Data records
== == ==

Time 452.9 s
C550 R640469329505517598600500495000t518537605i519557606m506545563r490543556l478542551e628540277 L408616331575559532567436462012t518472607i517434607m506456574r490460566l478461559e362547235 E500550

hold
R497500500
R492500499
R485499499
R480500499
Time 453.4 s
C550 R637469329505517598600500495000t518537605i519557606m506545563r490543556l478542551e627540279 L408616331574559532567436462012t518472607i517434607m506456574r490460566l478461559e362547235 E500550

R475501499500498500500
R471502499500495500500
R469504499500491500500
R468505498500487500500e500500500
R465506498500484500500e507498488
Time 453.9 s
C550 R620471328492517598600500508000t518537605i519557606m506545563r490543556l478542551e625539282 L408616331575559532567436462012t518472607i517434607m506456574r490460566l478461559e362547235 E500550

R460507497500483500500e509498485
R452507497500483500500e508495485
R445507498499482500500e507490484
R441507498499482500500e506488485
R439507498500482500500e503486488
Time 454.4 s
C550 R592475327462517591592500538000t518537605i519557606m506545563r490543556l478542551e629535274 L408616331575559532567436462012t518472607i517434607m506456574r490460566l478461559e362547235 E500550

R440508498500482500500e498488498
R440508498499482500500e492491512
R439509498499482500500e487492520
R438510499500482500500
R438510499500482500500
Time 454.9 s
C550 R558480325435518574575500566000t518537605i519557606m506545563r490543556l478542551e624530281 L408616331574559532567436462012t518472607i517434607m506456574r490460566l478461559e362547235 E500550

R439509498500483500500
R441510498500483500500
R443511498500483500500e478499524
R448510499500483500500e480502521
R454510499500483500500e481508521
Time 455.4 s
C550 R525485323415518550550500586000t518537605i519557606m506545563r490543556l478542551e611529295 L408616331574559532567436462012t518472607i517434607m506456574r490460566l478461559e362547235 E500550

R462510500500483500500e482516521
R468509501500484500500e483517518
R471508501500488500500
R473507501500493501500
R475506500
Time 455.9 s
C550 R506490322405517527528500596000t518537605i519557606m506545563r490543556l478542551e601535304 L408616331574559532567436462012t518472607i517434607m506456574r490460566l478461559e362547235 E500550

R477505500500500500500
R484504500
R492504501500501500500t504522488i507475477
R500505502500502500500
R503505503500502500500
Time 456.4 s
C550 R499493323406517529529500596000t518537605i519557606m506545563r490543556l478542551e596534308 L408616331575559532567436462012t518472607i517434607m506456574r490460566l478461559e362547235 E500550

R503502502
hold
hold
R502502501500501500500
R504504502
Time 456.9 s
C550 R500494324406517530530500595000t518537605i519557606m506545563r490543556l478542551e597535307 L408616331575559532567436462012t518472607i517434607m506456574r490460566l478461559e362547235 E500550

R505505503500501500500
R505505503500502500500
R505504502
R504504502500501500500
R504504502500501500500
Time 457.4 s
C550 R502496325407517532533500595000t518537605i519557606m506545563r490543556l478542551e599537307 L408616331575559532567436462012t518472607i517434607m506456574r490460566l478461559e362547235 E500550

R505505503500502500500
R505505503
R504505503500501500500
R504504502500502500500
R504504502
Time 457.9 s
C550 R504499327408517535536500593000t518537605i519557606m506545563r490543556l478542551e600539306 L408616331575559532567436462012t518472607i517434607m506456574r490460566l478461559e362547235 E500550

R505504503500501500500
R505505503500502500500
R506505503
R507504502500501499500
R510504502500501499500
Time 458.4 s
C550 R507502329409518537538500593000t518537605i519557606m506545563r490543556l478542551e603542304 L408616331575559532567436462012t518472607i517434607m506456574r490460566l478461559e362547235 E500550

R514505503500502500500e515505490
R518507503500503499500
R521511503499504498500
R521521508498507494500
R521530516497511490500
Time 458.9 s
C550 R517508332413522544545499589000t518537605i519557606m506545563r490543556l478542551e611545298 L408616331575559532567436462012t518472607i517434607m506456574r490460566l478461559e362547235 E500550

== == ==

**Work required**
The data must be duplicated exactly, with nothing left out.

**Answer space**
Time 452.9 s
C550 R640469329505517598600500495000t518537605i519557606m506545563r490543556l478542551e628540277 L408616331575559532567436462012t518472607i517434607m506456574r490460566l478461559e362547235 E500550

hold
R497500500
R492500499
R485499499
R480500499
Time 453.4 s
C550 R637469329505517598600500495000t518537605i519557606m506545563r490543556l478542551e627540279 L408616331574559532567436462012t518472607i517434607m506456574r490460566l478461559e362547235 E500550

R475501499500498500500
R471502499500495500500
R469504499500491500500
R468505498500487500500e500500500
R465506498500484500500e507498488
Time 453.9 s
C550 R620471328492517598600500508000t518537605i519557606m506545563r490543556l478542551e625539282 L408616331575559532567436462012t518472607i517434607m506456574r490460566l478461559e362547235 E500550

R460507497500483500500e509498485
R452507497500483500500e508495485
R445507498499482500500e507490484
R441507498499482500500e506488485
R439507498500482500500e503486488
Time 454.4 s
C550 R592475327462517591592500538000t518537605i519557606m506545563r490543556l478542551e629535274 L408616331575559532567436462012t518472607i517434607m506456574r490460566l478461559e362547235 E500550

R440508498500482500500e498488498
R440508498499482500500e492491512
R439509498499482500500e487492520
R438510499500482500500
R438510499500482500500
Time 454.9 s
C550 R558480325435518574575500566000t518537605i519557606m506545563r490543556l478542551e624530281 L408616331574559532567436462012t518472607i517434607m506456574r490460566l478461559e362547235 E500550

R439509498500483500500
R441510498500483500500
R443511498500483500500e478499524
R448510499500483500500e480502521
R454510499500483500500e481508521
Time 455.4 s
C550 R525485323415518550550500586000t518537605i519557606m506545563r490543556l478542551e611529295 L408616331574559532567436462012t518472607i517434607m506456574r490460566l478461559e362547235 E500550

R462510500500483500500e482516521
R468509501500484500500e483517518
R471508501500488500500
R473507501500493501500
R475506500
Time 455.9 s
C550 R506490322405517527528500596000t518537605i519557606m506545563r490543556l478542551e601535304 L408616331574559532567436462012t518472607i517434607m506456574r490460566l478461559e362547235 E500550

R477505500500500500500
R484504500
R492504501500501500500t504522488i507475477
R500505502500502500500
R503505503500502500500
Time 456.4 s
C550 R499493323406517529529500596000t518537605i519557606m506545563r490543556l478542551e596534308 L408616331575559532567436462012t518472607i517434607m506456574r490460566l478461559e362547235 E500550

R503502502
hold
hold
R502502501500501500500
R504504502
Time 456.9 s
C550 R500494324406517530530500595000t518537605i519557606m506545563r490543556l478542551e597535307 L408616331575559532567436462012t518472607i517434607m506456574r490460566l478461559e362547235 E500550

R505505503500501500500
R505505503500502500500
R505504502
R504504502500501500500
R504504502500501500500
Time 457.4 s
C550 R502496325407517532533500595000t518537605i519557606m506545563r490543556l478542551e599537307 L408616331575559532567436462012t518472607i517434607m506456574r490460566l478461559e362547235 E500550

R505505503500502500500
R505505503
R504505503500501500500
R504504502500502500500
R504504502
Time 457.9 s
C550 R504499327408517535536500593000t518537605i519557606m506545563r490543556l478542551e600539306 L408616331575559532567436462012t518472607i517434607m506456574r490460566l478461559e362547235 E500550

R505504503500501500500
R505505503500502500500
R506505503
R507504502500501499500
R510504502500501499500
Time 458.4 s
C550 R507502329409518537538500593000t518537605i519557606m506545563r490543556l478542551e603542304 L408616331575559532567436462012t518472607i517434607m506456574r490460566l478461559e362547235 E500550

R514505503500502500500e515505490
R518507503500503499500
R521511503499504498500
R521521508498507494500
R521530516497511490500
Time 458.9 s
C550 R517508332413522544545499589000t518537605i519557606m506545563r490543556l478542551e611545298 L408616331575559532567436462012t518472607i517434607m506456574r490460566l478461559e362547235 E500550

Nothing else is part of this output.